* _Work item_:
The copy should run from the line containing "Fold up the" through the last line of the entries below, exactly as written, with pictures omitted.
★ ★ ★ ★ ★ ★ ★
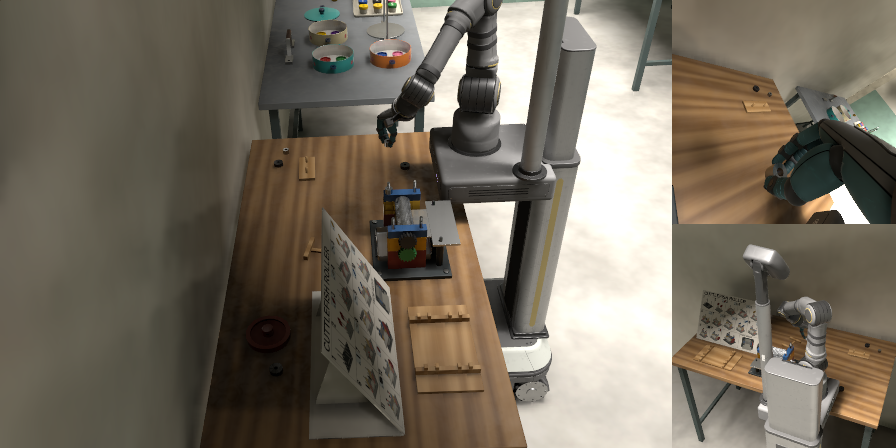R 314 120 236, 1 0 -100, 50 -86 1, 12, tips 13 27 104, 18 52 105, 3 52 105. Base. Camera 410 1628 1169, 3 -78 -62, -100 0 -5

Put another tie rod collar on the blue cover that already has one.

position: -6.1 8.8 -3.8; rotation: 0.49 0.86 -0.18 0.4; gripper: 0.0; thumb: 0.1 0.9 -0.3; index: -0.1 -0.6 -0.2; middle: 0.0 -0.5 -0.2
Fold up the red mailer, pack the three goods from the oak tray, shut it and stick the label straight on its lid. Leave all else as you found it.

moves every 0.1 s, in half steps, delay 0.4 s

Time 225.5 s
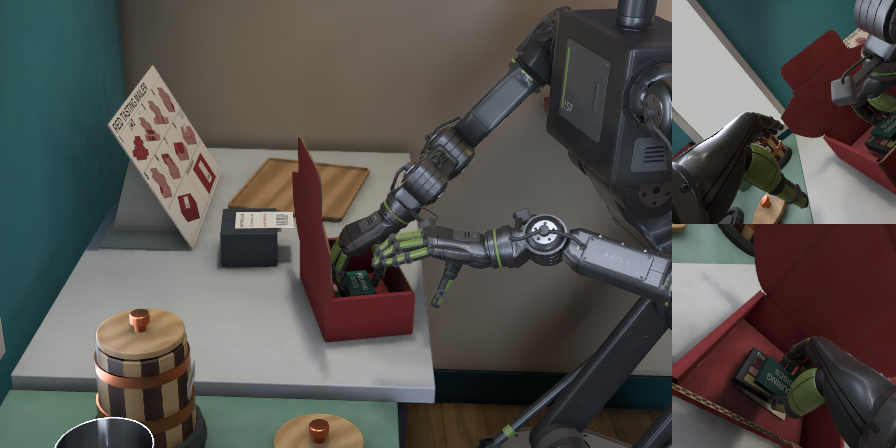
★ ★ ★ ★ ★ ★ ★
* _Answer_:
Fold up the red mailer, pack the three goods from the oak tray, shut it and stick the label straight on its lid. Leave all else as you found it.

moves every 0.1 s, in half steps, delay 0.4 s

Time 225.5 s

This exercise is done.